About the Dog and the Bone

I recently came across this post quoting Karen Sandler

“Fiction is not the real world. In the real world, not everything means something. Much of what happens is just mundane, boring stuff that nobody cares about.

In fiction, the reader expects that every detail of a scene will connect to the story. If you spend more than a few words describing your main character, Ray Santiago, watching a brown and white spotted dog with one blue eye trot down the street with a bone in its mouth, that dog better bite Ray before the end. Or that bone the dog is carrying better be human.”

Karen Sandler is the author of nineteen novels for adults, as well as Tankborn, Awakening, and Rebellion, a YA science fiction trilogy. She is a founding team member of We Need Diverse Books.

My first thought was wondering how it would be like to be so prolific as to publish nineteen books. My second thought was emphatic disagreement with the above. My third thought was wondering if there is anything as condescending as reiterating that fiction is not the real world.

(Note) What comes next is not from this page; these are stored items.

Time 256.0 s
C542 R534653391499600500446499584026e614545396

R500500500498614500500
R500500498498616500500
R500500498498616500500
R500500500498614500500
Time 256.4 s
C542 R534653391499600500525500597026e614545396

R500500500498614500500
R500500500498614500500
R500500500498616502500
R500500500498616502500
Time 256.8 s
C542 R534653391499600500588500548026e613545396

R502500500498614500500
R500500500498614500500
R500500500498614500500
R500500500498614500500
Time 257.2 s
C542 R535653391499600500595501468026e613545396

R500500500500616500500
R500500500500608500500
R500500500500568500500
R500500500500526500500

I’m not published so my disagreement is essentially worthless, but I cannot help but disagree and disagree strongly.

I suppose there are two parts to my disagreement that can be summed up as follows:

  • as a reader, I don’t expect that every detail of a scene connects to the story
  • why does the dog have to bite Ray and why is it a human bone

The truth of the matter is that I am a lazy reader with low standards. I want character driven pieces and characters that are real and visceral and relatable. That means I don’t care if Ray sees a dog with a bone in its mouth–I care if Ray sees that dog and wants to adopt a dog of his own but Ray cannot afford one–and I don’t even care if Ray is set in a genre piece where something incredible happens and he needs to save the world or something because I care about that dog and Ray’s relation and perspective to that dog even if that dog never again graces the reader or Ray with its presence.

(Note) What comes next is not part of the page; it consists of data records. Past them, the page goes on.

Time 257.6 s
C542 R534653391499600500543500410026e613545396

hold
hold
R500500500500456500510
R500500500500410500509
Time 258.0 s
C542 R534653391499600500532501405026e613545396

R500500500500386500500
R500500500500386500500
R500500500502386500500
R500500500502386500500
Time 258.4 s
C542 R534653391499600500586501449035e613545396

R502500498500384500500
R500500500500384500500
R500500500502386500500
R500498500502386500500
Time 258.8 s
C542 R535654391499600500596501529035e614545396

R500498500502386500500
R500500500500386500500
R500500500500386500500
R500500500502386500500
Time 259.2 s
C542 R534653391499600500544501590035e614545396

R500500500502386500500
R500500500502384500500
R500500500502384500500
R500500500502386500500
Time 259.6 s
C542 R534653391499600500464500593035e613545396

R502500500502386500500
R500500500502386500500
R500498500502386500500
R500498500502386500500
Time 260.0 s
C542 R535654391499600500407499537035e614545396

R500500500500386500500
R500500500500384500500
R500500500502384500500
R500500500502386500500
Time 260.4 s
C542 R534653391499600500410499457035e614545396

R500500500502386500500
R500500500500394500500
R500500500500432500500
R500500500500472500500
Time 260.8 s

But then again, my favorite episodes when I watch television are usually the filler ones that happen in between the plot ones. My biggest issue with procedural shows is that too often they don’t follow up on the characters processing significant moments that happened during The Plot. One of my biggest disappointments with Sense8 was that it was plot and action filled. I don’t understand people who complain that Bella in Twilight wasn’t as interesting as some of the side characters. And so on and so forth.

Details that turn out to be insignificant, details that turn out to be mundane, details that turn out to be disconnected from the main point of the narrative, isn’t the same as meaning that the readers won’t care about them because I am here today to reiterate that the chances that I’ll care about those mundane details are very, very probable.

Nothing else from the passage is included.